The Province of Québec, now officially recognizd as a "nation" by the Government of Canada has it's own culture. The official language is French although most of the population speaks some English, for the rest we are much closer to other North-Americans than to the French.

First the accent is really different, even the French have problems to understand us when we fall into "joual" (the slang) some visitors that have learned French to the point of being fluelently bilingual have problems adapring at some points. I was touring some last year, French teachers in a NYC highschool and ended the day at the drag cabaret Chex Mado in Mtl and they catched nothing of the very comical ad libs between musical numbers.

Normally the anchormans, reporters and announcers on TV will maintain a mid Atlantic accent, but the language will become more familiar in other shows and for fictions it could cover all the range, according to the status and education of the individual characters.

Yes we do have great bakeries around but, again our NA origin cannot be missed as we will also buy sliced bread. Same for breakfast we can go easily from a croissant and coffee to a full Amarican breakfast depending on the day and mood. Butter will be salted.

Gauloises cigarettes almost never found nowadays but the whole ban on cigarette in public spaces is enforced except sometimes on terrasses in summer while it is still encountering a lot of opposition in France.

Yes we do dress differently form both French and Americans and the ROC, and the good people of Qc City are probably the best dressers of all. That being due to the prosperity of the city and the fact that it is small enough so that opinion of other cinizens is much more important than in a large city like Montreal.
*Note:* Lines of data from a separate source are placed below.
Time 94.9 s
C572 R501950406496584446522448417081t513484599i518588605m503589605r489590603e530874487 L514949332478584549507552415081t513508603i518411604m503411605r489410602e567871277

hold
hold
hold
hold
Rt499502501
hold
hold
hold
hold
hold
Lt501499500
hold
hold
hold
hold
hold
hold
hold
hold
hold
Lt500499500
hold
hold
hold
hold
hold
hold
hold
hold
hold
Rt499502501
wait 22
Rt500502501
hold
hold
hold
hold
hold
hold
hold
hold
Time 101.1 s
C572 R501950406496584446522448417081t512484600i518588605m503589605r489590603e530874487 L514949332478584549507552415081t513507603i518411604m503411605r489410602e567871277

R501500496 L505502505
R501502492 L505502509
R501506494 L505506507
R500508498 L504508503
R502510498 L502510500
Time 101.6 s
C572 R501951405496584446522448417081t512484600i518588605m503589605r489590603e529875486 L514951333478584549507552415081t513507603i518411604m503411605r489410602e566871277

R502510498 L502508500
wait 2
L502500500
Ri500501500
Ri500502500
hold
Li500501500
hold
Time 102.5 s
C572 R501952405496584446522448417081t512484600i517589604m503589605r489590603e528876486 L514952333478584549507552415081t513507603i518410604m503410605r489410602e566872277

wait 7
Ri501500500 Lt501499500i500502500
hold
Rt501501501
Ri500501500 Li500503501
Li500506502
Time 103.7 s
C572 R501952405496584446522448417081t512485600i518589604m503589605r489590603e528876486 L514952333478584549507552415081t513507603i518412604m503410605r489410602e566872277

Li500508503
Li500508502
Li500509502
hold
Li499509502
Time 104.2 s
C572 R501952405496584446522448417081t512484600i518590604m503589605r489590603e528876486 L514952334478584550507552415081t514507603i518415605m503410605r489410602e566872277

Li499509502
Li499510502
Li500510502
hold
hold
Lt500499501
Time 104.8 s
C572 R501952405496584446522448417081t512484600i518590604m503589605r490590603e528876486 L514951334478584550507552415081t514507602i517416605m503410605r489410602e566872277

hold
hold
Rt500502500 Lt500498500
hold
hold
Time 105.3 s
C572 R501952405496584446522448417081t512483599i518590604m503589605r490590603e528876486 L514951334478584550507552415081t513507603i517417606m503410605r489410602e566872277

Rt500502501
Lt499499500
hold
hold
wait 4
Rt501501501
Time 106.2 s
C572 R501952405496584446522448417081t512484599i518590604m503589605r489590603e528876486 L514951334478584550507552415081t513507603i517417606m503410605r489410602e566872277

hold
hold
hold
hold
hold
Since your question is posted on the Québec City Forum I would suggest to visit the Simon department store as, more than any other clothing stores the european flair is really strong. But I have seldom seen woman wearing scarves around.

I could go on and on, just keep in mind that, business wise, we often market the province as a bridge between Europe and America so many companies will try to sell ther products here before going to the ROC and then the US markets. A few years ago that was the case of Zara that opened here first but now has stores in many large cities on the continent.

Same way you will find many French food products tha are not often, even not at all, showcased in US supermarkets but will be available around. They can be just local or from France and often the rest of Europe too. And there are some products that are typically grown or manufactured in the Province or the rest of Canada that are different from what you will find in the US. Like lentils du Puy, that are cultivated in Canada but are calld "Dupuis" to avoid the DOC problems. Chocolate candies are much different (ever had a caramilk?) but on top of that real eating chocolates of better qualities are also available.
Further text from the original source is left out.